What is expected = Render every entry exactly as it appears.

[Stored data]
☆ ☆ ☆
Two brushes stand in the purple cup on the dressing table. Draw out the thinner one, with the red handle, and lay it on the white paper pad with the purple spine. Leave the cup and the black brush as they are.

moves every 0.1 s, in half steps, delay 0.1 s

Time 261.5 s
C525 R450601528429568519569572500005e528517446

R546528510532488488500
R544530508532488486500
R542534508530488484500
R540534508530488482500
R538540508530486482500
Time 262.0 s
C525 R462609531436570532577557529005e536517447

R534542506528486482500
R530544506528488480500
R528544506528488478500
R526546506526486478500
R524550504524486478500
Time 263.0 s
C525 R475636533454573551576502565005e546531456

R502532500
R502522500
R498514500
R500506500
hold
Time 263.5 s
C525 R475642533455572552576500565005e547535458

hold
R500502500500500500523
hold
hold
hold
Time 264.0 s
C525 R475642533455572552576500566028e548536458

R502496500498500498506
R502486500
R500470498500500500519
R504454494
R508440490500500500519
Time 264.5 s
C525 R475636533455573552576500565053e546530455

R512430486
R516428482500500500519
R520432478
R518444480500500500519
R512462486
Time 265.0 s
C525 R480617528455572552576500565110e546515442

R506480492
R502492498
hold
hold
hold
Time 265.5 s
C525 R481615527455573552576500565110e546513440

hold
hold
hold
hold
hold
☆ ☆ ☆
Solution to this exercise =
Two brushes stand in the purple cup on the dressing table. Draw out the thinner one, with the red handle, and lay it on the white paper pad with the purple spine. Leave the cup and the black brush as they are.

moves every 0.1 s, in half steps, delay 0.1 s

Time 261.5 s
C525 R450601528429568519569572500005e528517446

R546528510532488488500
R544530508532488486500
R542534508530488484500
R540534508530488482500
R538540508530486482500
Time 262.0 s
C525 R462609531436570532577557529005e536517447

R534542506528486482500
R530544506528488480500
R528544506528488478500
R526546506526486478500
R524550504524486478500
Time 263.0 s
C525 R475636533454573551576502565005e546531456

R502532500
R502522500
R498514500
R500506500
hold
Time 263.5 s
C525 R475642533455572552576500565005e547535458

hold
R500502500500500500523
hold
hold
hold
Time 264.0 s
C525 R475642533455572552576500566028e548536458

R502496500498500498506
R502486500
R500470498500500500519
R504454494
R508440490500500500519
Time 264.5 s
C525 R475636533455573552576500565053e546530455

R512430486
R516428482500500500519
R520432478
R518444480500500500519
R512462486
Time 265.0 s
C525 R480617528455572552576500565110e546515442

R506480492
R502492498
hold
hold
hold
Time 265.5 s
C525 R481615527455573552576500565110e546513440

hold
hold
hold
hold
hold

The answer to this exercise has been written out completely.